|Ph.D Student||Geifman Yonatan|
|Subject||Uncertainty Estimation and its Applications in Deep Neural|
|Department||Department of Computer Science||Supervisor||Professor Ran El-Yaniv|
Deep neural networks (DNNs) have recently shown great success in many machine learning domains and problems. Applying these models for mission critical tasks (e.g., medical analysis, autonomous driving), however, still poses many safety challenges due to prediction uncertainty and prediction errors. We begin this dissertation with a discussion of the problem of uncertainty estimation. We propose a simple and effective algorithm to enhance any existing uncertainty estimation method for DNNs. Our algorithm is based on an observation on the learning dynamics of DNNs along training.

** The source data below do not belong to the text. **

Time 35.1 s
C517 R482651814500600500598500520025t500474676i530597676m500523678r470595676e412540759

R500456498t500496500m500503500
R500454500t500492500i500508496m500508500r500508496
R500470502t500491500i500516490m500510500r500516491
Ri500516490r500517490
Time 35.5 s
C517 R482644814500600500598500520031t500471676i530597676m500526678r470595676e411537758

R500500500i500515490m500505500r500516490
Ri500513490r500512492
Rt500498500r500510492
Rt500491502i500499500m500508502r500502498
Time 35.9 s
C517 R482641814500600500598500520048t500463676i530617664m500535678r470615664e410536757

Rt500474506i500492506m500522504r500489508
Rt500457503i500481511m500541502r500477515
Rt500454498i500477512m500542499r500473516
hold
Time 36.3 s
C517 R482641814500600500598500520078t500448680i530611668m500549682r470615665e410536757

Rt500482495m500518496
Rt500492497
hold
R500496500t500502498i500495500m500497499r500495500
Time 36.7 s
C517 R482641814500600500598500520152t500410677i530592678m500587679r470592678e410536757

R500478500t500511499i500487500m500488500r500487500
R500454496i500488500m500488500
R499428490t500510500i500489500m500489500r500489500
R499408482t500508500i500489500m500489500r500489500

These dynamics sometimes forces networks that are optimized for classification to wrongly estimate the uncertainty of points with high confidence. Based on a principle that is similar to early stopping, we reduce this adverse effect by extracting uncertainty estimates from snapshots of the network saved during training before convergence. In this way we are able to enhance all existing uncertainty estimation methods.

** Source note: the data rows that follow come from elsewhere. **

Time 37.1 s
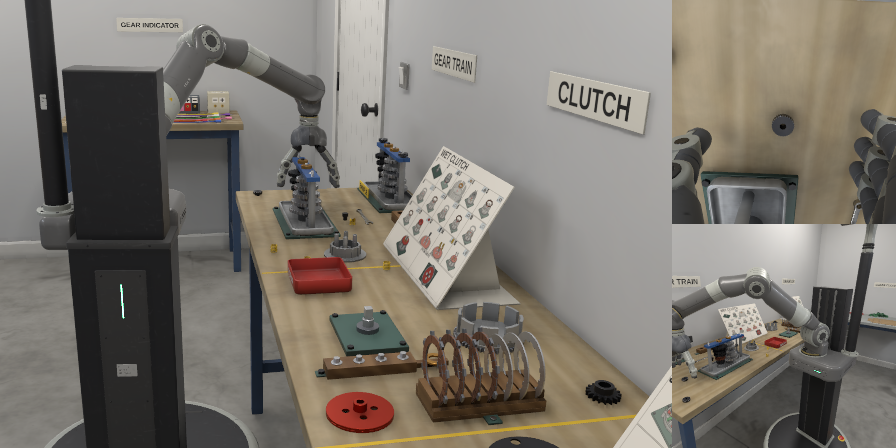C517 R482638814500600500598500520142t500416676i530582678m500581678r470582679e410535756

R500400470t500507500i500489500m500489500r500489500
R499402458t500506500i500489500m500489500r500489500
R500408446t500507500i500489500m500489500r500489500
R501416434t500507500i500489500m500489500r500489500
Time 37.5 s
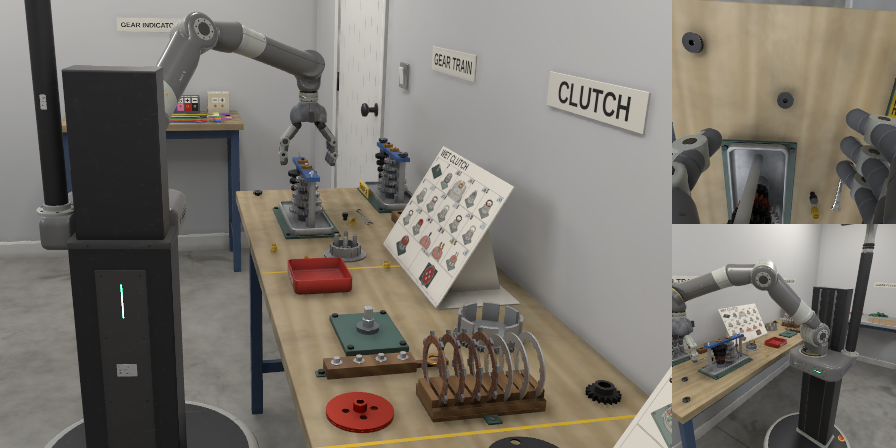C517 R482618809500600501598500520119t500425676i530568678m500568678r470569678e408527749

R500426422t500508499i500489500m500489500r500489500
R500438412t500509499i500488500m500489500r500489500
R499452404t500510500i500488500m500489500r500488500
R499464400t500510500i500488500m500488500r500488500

We then discuss several applications for uncertainty. First, we review selective prediction (also known as prediction with a reject option), where we propose a tight generalization bound that guarantees the risk over the covered (non rejected) part of the domain. We construct a selective classifier for a pretrained network where we only focus on deriving the selection function. Later on, we propose SelectiveNet, a deep learning architecture that jointly learns both the predictor (classifier or regressor) and the adjoint selection function. We propose a constrained optimization technique to optimize the risk of the non rejected instances with a constraint over the rejection rate. The rejection vs. accuracy tradeoff exhibited by SelectiveNet marks the state-of-the-art.

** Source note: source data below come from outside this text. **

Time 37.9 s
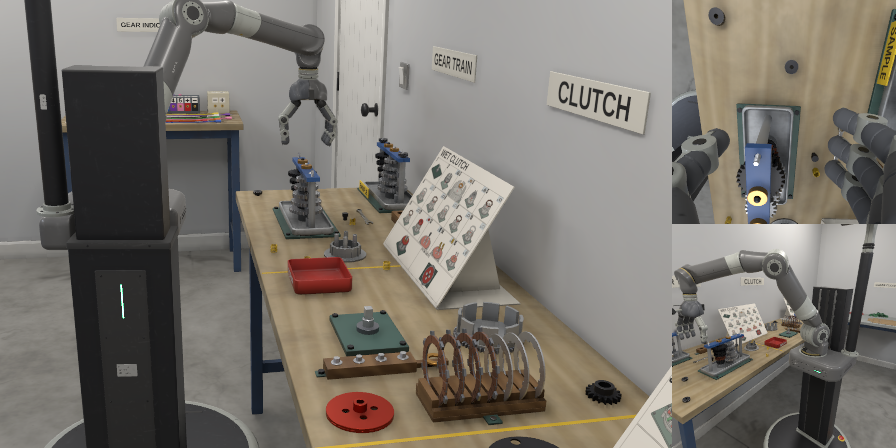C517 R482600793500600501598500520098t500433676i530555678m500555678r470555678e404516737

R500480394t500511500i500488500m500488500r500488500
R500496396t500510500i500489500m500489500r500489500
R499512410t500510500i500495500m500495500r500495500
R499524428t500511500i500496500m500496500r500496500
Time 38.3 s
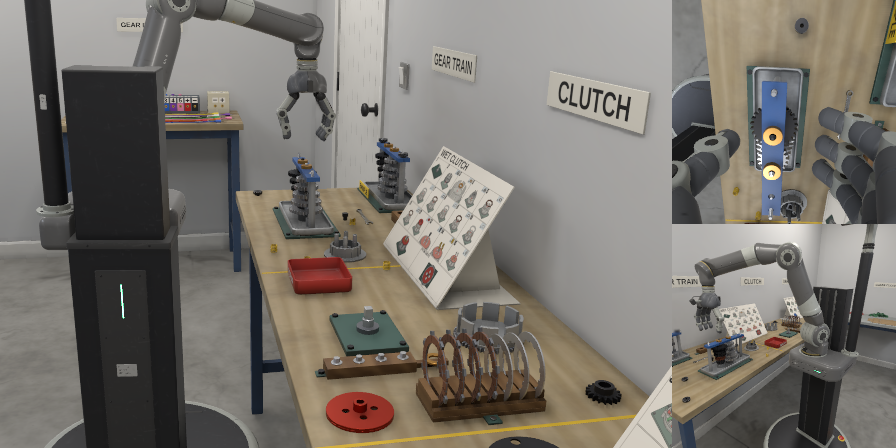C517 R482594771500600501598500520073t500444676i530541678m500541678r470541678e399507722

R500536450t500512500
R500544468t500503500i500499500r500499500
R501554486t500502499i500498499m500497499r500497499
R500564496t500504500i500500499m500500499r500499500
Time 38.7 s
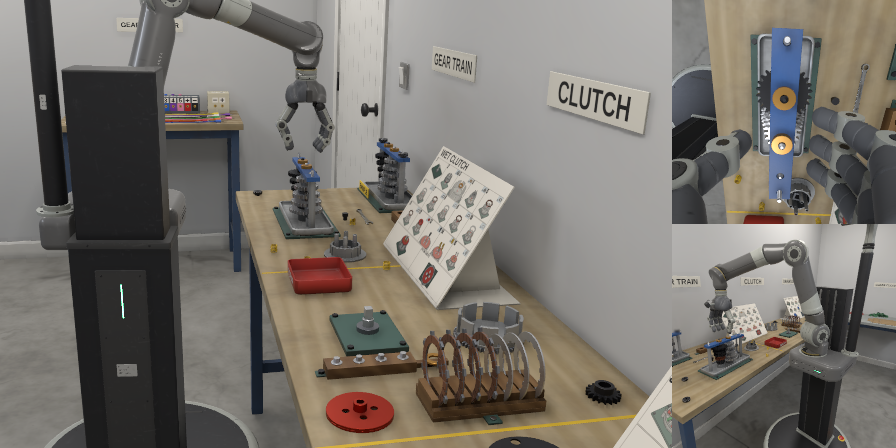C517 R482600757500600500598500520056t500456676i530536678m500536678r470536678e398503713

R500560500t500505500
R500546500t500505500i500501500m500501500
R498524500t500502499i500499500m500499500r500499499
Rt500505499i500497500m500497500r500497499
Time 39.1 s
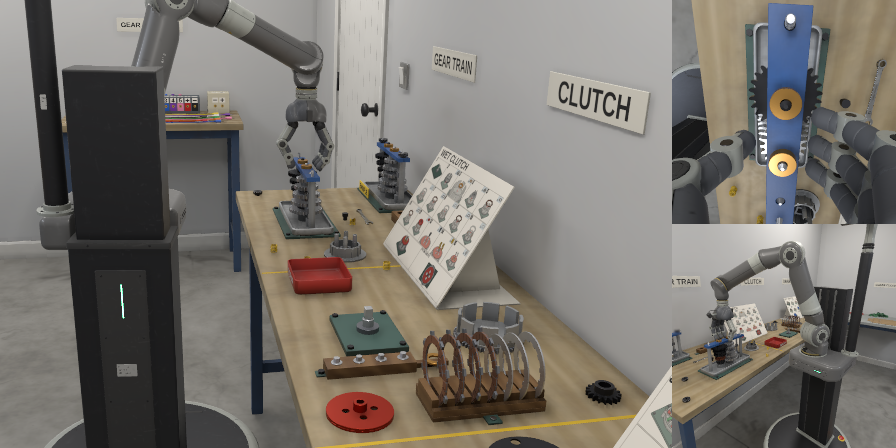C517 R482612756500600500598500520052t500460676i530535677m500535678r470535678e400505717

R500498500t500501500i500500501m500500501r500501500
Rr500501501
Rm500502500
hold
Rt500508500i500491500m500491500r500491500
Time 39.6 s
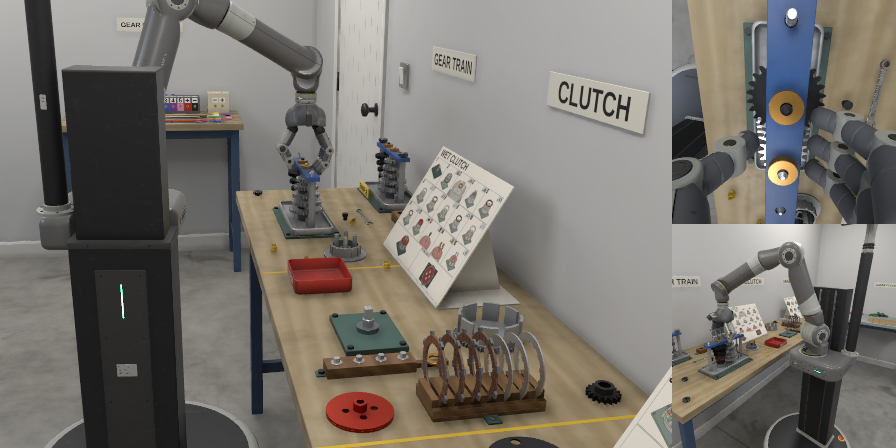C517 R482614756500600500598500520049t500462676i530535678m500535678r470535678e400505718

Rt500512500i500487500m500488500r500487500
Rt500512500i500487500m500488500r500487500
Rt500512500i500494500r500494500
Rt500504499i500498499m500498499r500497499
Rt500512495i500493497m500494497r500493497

Another striking application of uncertainty is active learning, where it is common to query points to be labeled based on their uncertainty (a.k.a. uncertainty sampling strategy). One of the problems of active learning for deep networks is the architecture and hyperparameter selection. First, we propose the ``long tail'' setting where active learning is performed after passively querying sufficient labels for architecture and hyperparameter selection. Then, we tackle the problem of architecture selection along the active learning process. We show that by incorporating a neural architecture search algorithm during active learning improves the uncertainty estimates and boosts the overall active learning performance. We propose a novel neural architecture search technique that incrementally expands the architectural capacity in accordance with the number of available labeled points. We show how smaller architectures used during early stages of the active learning process reduce overfiting and enhance the quality of the query function used to select the next points to be labeled.